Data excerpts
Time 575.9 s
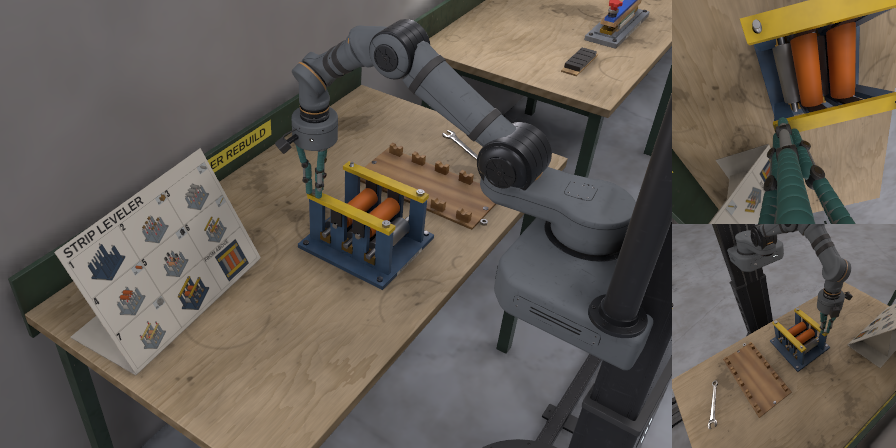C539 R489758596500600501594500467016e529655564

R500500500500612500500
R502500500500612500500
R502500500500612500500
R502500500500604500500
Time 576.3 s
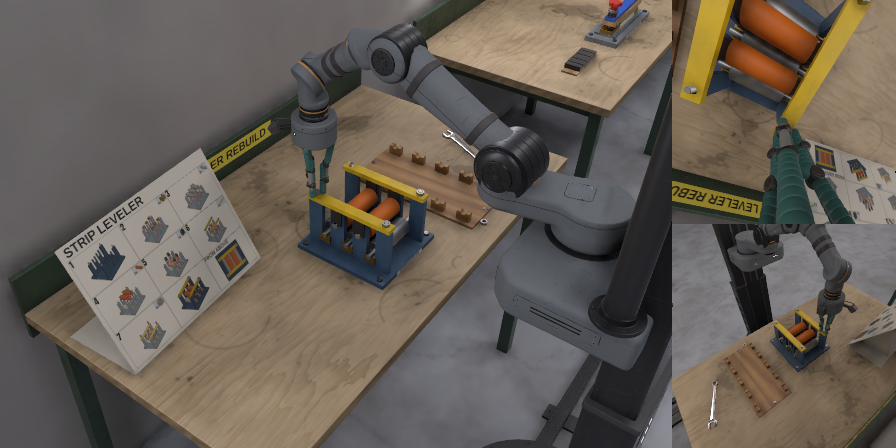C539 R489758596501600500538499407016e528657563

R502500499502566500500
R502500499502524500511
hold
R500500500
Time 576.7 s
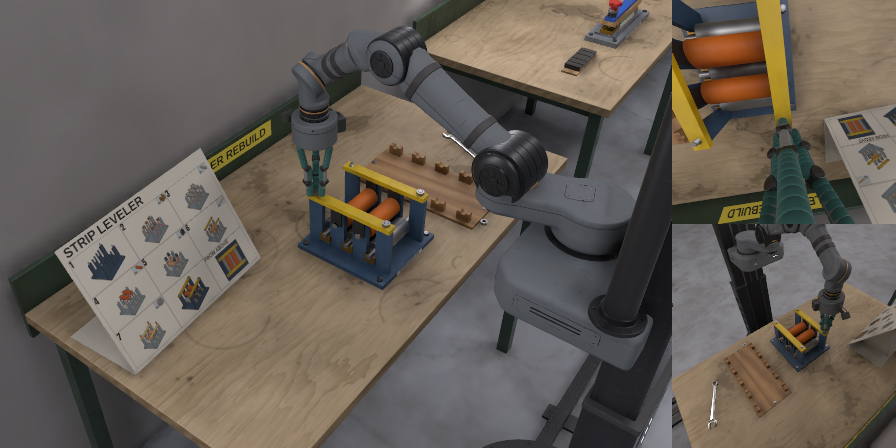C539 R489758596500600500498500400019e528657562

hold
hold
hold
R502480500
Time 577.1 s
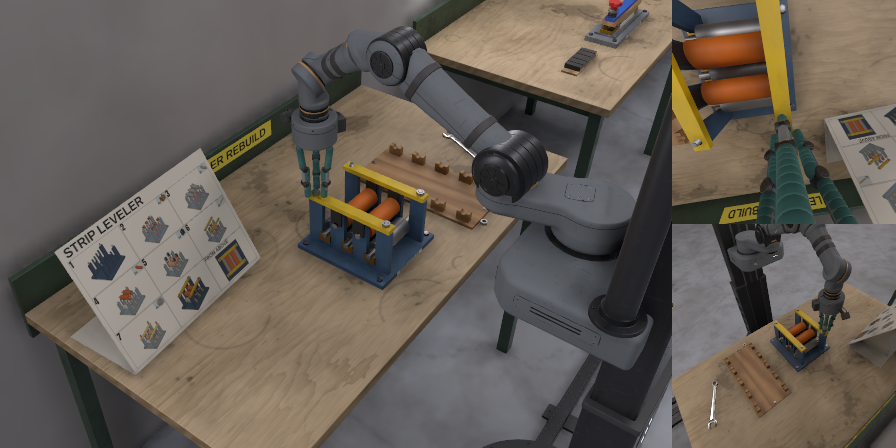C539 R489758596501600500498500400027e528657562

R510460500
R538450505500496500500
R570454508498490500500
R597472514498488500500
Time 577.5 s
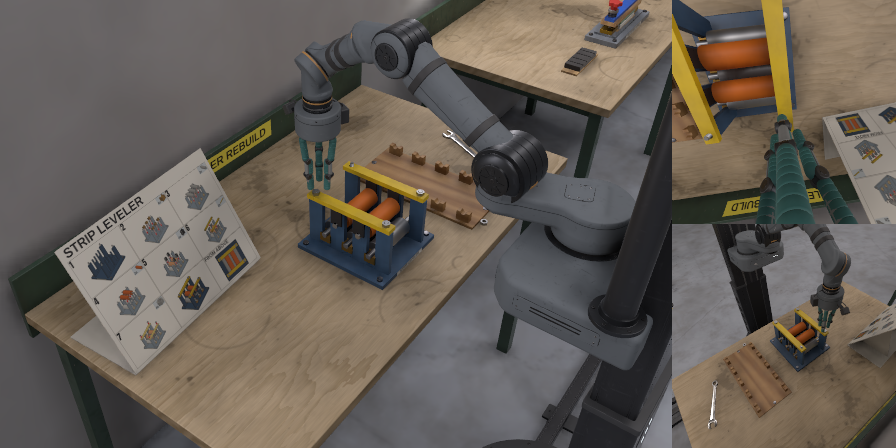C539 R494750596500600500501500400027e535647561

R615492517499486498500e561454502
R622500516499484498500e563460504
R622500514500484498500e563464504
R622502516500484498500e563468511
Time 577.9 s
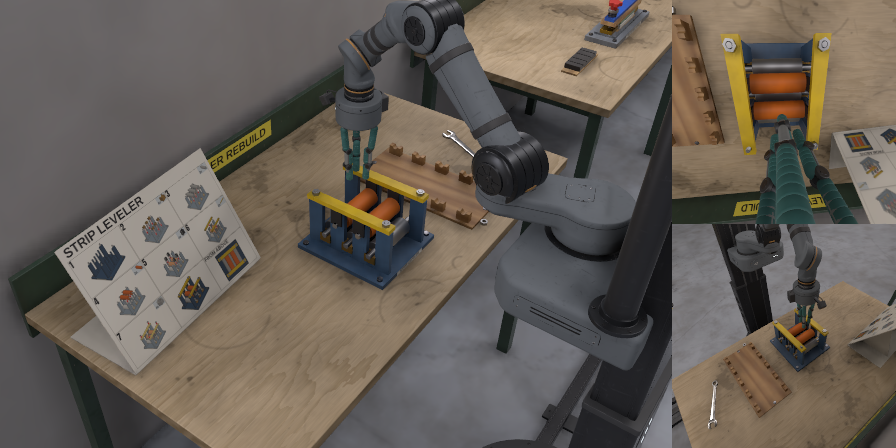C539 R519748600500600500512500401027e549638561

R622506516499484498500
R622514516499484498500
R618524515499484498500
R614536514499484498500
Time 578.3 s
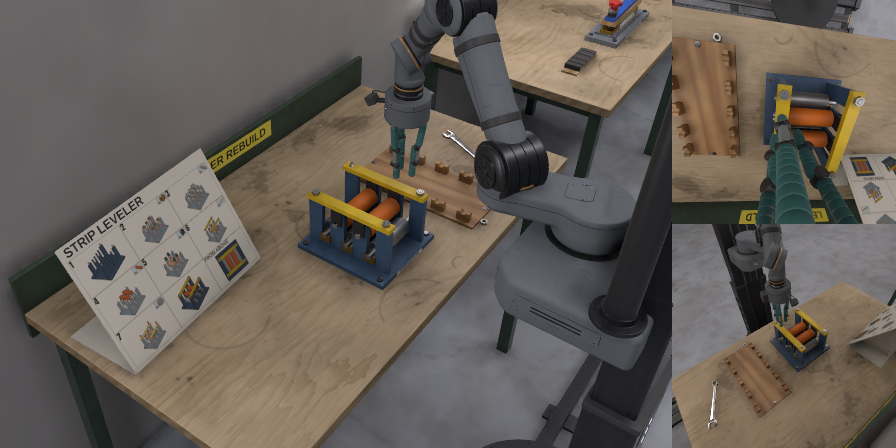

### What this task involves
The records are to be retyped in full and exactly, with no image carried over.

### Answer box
Time 575.9 s
C539 R489758596500600501594500467016e529655564

R500500500500612500500
R502500500500612500500
R502500500500612500500
R502500500500604500500
Time 576.3 s
C539 R489758596501600500538499407016e528657563

R502500499502566500500
R502500499502524500511
hold
R500500500
Time 576.7 s
C539 R489758596500600500498500400019e528657562

hold
hold
hold
R502480500
Time 577.1 s
C539 R489758596501600500498500400027e528657562

R510460500
R538450505500496500500
R570454508498490500500
R597472514498488500500
Time 577.5 s
C539 R494750596500600500501500400027e535647561

R615492517499486498500e561454502
R622500516499484498500e563460504
R622500514500484498500e563464504
R622502516500484498500e563468511
Time 577.9 s
C539 R519748600500600500512500401027e549638561

R622506516499484498500
R622514516499484498500
R618524515499484498500
R614536514499484498500
Time 578.3 s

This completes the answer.